The object detection and reference path generator module 242 may perform one or more tasks including, but not limited to, identifying one or more construction markers (or nodes), generating one or more connectivity graphs based upon identified construction markers (or nodes), updating a reference path based upon the one or more connectivity graphs, transmitting the updated reference path to other modules of the autonomy computing system 200 or mission control or both.

Referring now to FIGS. 5 and 6, a sensor attachment system 300 for autonomous vehicle 100 will be described in detail. Sensor attachment system 300 may include one or more parts or assemblies configured to selectively position and attach a sensor, camera, IMU, or other equipment along either vehicle 100 or an attached body (e.g., such as trailer 102). Sensor attachment system 300 may include an arm assembly 302. Arm assembly 302 may be attached to autonomous vehicle 100. For instance, arm assembly 302 may be coupled to vehicle 100 (e.g., cab 104) via a first hinge 304. First hinge 304 may be a multi-directional or omni-directional hinge or joint. For instance, first hinge 304 may include a bracket, a socket, or other joint allowing for movement of an arm (described below). Hereinafter, a “hinge” refers to an element or connection that allows an arm (e.g., a beam arm, described below) to be moved in the manner required to position a sensor (e.g., sensor 202) at a desired location along the trailer, such as the side 108 of vehicle 100. According to at least some examples, first hinge 304 may be capable of maneuvering a portion of arm assembly (e.g., the beam arm) in at least 6 degrees of freedom. In detail, first hinge 304 may allow the beam arm to rotate, pivot, extend, shift, sway, or otherwise move in multiple directions. Thus, arm assembly 302 may be moveable between a retracted position (e.g., FIG. 5) and a deployed position (e.g., FIG. 6).

According to at least one embodiment, arm assembly 302 may be configured to rotate within a defined plane 303 such as a plane that is parallel to the plane defined by the longitudinal wall 108 of the trailer. A tractor or cab 104 may have a width along the lateral direction that is greater than a width of an attached trailer 102. In such instances, first hinge 304 may include one or more devices to pivot arm assembly 302 within the defined plane 303 (e.g., between the retracted position and the deployed position). The one or more devices may include a gear system, a ratchet system, a pulley system, or the like.

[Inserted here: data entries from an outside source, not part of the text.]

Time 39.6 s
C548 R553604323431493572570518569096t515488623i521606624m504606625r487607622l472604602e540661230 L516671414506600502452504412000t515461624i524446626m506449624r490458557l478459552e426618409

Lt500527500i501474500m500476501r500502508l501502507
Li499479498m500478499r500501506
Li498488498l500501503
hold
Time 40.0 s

First hinge 304 may be or include multiple pieces, such as a multi-bar linkage. First hinge 304 may be configured to articulate, shift, or otherwise move outward (e.g., along a lateral direction). As mentioned above, vehicle 100 may include a tractor portion (e.g., cab 104) and an attached trailer (e.g., trailer 102). According to some embodiments, a width of trailer 102 may be substantially similar to a width of cab 104 along the lateral direction. In such cases, first hinge 304 may include a device or devices configured to move, slide, or otherwise shift arm assembly 302 outward along the lateral direction. The device or devices may include a rail and slider, a flap-hinge, a roller, or the like. The hinge construction enables the arm assembly to be located in the plane parallel to the trailer side 108 so that the arm can be moved to place the sensor in the required location, and without contacting the trailer.

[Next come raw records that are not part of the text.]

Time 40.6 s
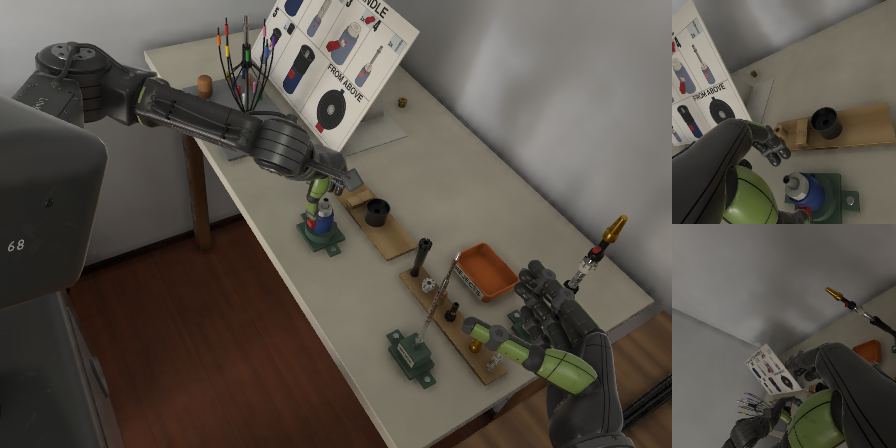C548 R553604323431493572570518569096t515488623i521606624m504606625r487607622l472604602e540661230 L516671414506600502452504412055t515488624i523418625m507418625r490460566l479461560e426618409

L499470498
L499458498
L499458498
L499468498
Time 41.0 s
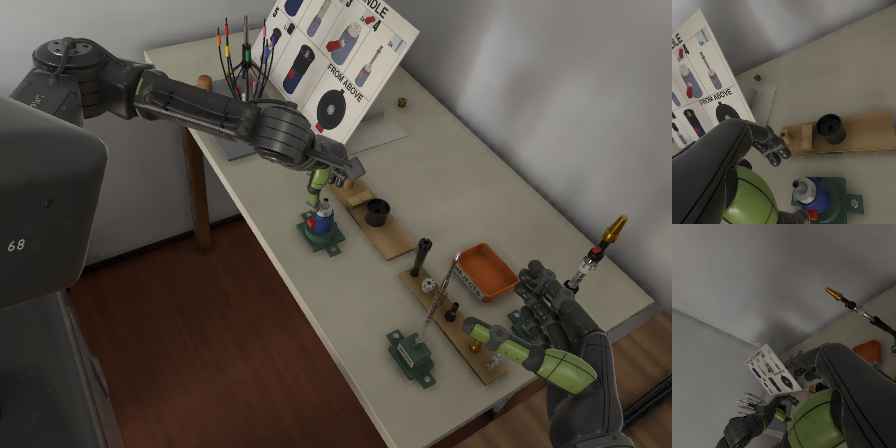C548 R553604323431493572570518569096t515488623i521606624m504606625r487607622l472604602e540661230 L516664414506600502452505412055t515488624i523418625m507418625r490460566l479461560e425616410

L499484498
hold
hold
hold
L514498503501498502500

First hinge 304 may be attached, connected, fixed, or the like at a first predetermined location on vehicle 100. One or more fasteners (e.g., screws, bolts, rivets, etc.) may be incorporated to fix first hinge to vehicle 100. For example, in the instance that vehicle 100 is an autonomous truck, first hinge 304 may be attached at a cabin (or cab) 104. As shown in FIGS. 5 and 6, first hinge 304 may be positioned at or near a rear of cabin 104 (e.g., proximate trailer 102). Additionally or alternatively, first hinge 304 may be positioned at or near a lateral side of cab 104. According to some embodiments, two or more arm assemblies 302 (e.g., each having a respective dedicated first hinge 304) may be incorporated, such as at either lateral side of cab 104. Thus, a first arm assembly 302 may be positioned at a first lateral side of vehicle 100 while a second arm assembly 302 may be positioned at a second side of vehicle 100. A precise location or placement of first hinge 304 may vary according to specific embodiments, and the disclosure is not limited to the examples provided herein.

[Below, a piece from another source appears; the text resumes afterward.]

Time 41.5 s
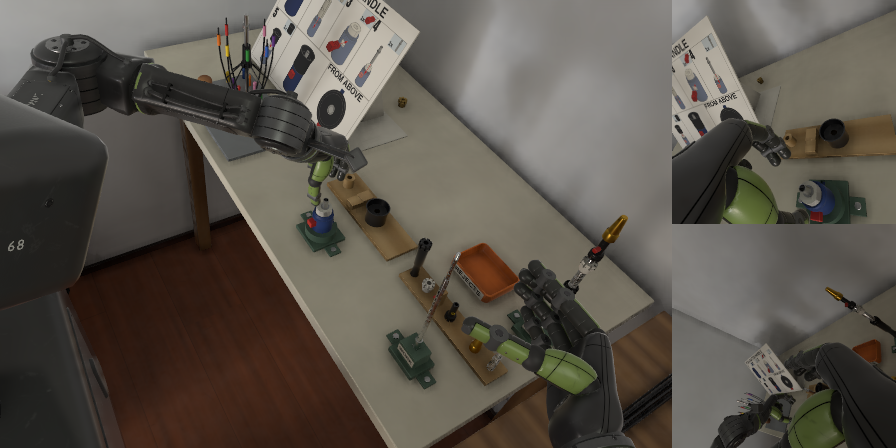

Arm assembly 302 may include a beam arm 306. As mentioned above, beam arm 306 may be coupled with first hinge 304. In detail, beam arm 306 may include a first end 308 and a second end 310 opposite first end 308. First end 308 may be operably or movably coupled with first hinge 304 such that a location of second end 310 is positionable with respect to or relative to first hinge 304. According to at least some embodiments, beam arm 306 is a rigid or semi-rigid member extending along a predetermined length. Further, as mentioned above, beam arm 306 may include two or more segments adjustable with respect to each other. For instance, beam arm 306 may be telescopic such that a total length of beam arm 306 (e.g., between first end 308 and second end 310) may be adjusted.

Arm assembly 302 may include a sensor coupler 312. Sensor coupler 312 may be attached to or connected with beam arm 306. For instance, sensor coupler 312 may be provided along a length of beam arm 306. According to at least some embodiments, sensor coupler 312 is provided or positioned at or near second end 310 of beam arm 306. Additionally or alternatively, sensor coupler 312 may be slidably engaged with beam arm 306. For instance, sensor coupler 312 may be configured to slide along the length of beam arm 306 (e.g., between first end 308 and second end 310). Moreover, sensor coupler 312 may be configured to rotate or revolve with respect to beam arm 306. Accordingly, sensor coupler 312 may move in multiple directions with respect to beam arm 306. In some instances, sensor coupler 312 is attached to beam arm via one or more rails, gears, slides, bearings, or the like.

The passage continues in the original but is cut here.